November 2007
Software Enabling Technologies for Petascale Science
Arie Shoshani, Lawrence Berkeley National Laboratory
Ilkay Altintas, San Diego Supercomputer Center
Alok Choudhary, Northwestern University
Terence Critchlow, Pacific Northwest National Laboratory
Chandrika Kamath, Lawrence Livermore National Laboratory
Bertram Ludäscher, University of California, Davis
Jarek Nieplocha, Pacific Northwest National Laboratory
Steve Parker, University of Utah
Rob Ross, Argonne National Laboratory
Nagiza Samatova, Oak Ridge National Laboratory
Mladen Vouk, North Carolina State University

Advanced I/O Infrastructure

As high-performance computing applications scale and move from performing simulation and computing to data analysis they become tremendously data-intensive, creating a potential bottleneck in the entire scientific discovery cycle. At the same time, it is a well-known phenomenon that I/O access rates have not kept pace with high-performance computing performance as a whole. Because of this phenomenon, it becomes increasingly important for us to extract the highest possible performance from the I/O hardware that is available to us. Even if the raw hardware capacity for storage and I/O is available in an infrastructure, the complexity arising from the scale and parallelism is daunting and requires significant advances in software to provide the required performance to applications.

Figure 8

Figure 8. The I/O stack.

The Storage Efficient Access (SEA) component provides the software infrastructure necessary for efficient use of the I/O hardware by applications. This is accomplished through a sequence of tightly coupled software layers, shown in Figure 8, building on top of I/O hardware at the bottom and providing application-oriented, high-level I/O interfaces at the top. Three APIs are made available for accessing SEA components: Parallel netCDF at the high-level I/O library level, ROMIO at the MPI-IO level, and Parallel Virtual File System (PVFS) at the file level.

Figure 9

Figure 9. Serialization problems in original netCDF removed in Parallel netCDF to achieve a 10 fold performance increase.

PVFS9 can provide multiple GB/second parallel access rates, and is freely available. Above the parallel file system is software designed to aid applications in more efficiently accessing the parallel file system. Implementations of the MPI-IO interface are arguably the best example of this type of software. MPI-IO provides optimizations that help map complex data movement into efficient parallel file system operations. Our ROMIO10 MPI-IO interface implementation is freely distributed and is the most popular MPI-IO implementation for both clusters and a wide variety of vendor platforms.
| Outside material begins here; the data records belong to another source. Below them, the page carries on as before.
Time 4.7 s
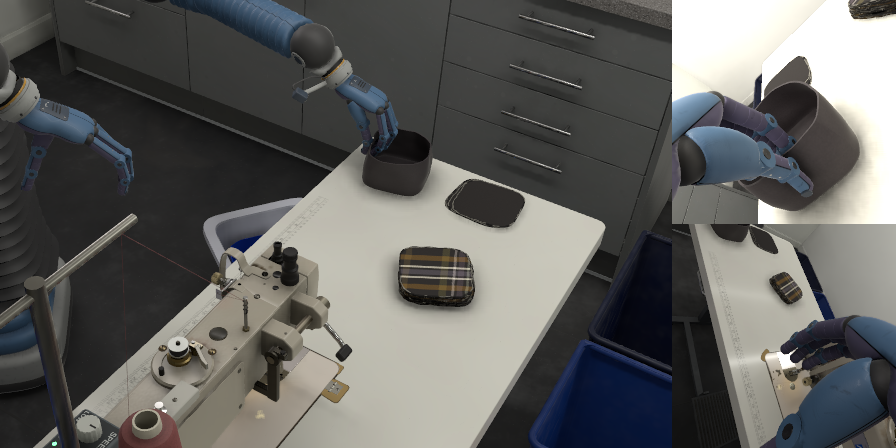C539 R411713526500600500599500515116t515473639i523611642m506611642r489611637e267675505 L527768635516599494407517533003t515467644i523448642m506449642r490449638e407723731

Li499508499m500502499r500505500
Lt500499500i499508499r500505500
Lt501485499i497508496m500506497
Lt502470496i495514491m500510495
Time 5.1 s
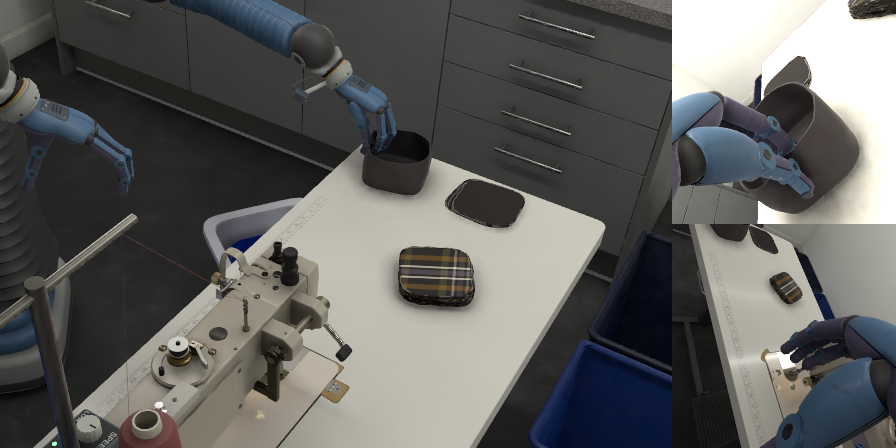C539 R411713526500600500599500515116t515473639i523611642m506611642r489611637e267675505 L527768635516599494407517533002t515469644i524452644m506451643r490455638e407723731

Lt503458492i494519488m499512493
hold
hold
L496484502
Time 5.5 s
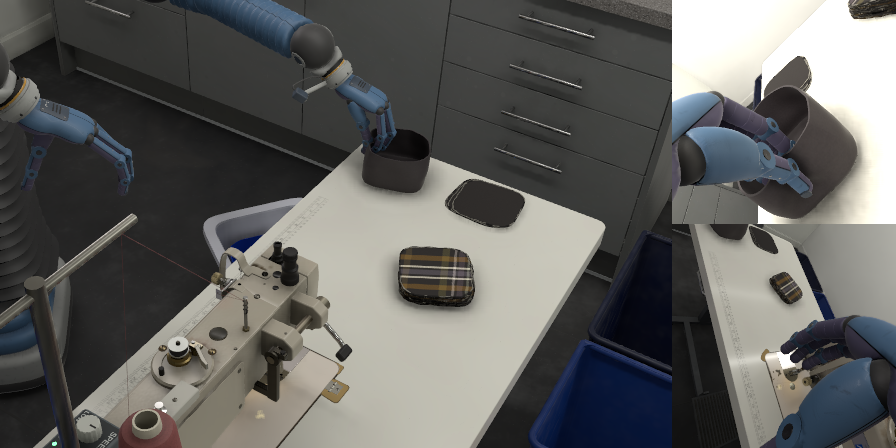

MPI-IO is a powerful but low-level interface that operates in terms of basic types, such as floating point numbers, stored at offsets in a file. However, some scientific applications desire more structured formats that map more closely to the application’s use, such as multidimensional datasets. NetCDF11 is a widely used API and portable file format that is popular in the climate simulation and data fusion communities. As part of the work in the SDM center, a parallel version of NetCDF (pNetCDF) was developed. It provides a new interface for accessing NetCDF data sets in parallel. This new parallel API closely mimics the original API, but is designed with scalability in mind and is implemented on top of MPI-IO. Performance evaluations using micro-benchmarks as well as application I/O kernels have shown major scalability improvements over previous efforts. Figure 9 shows schematically the concept of adding a parallel netCDF layer to eliminate serialization through a single processor.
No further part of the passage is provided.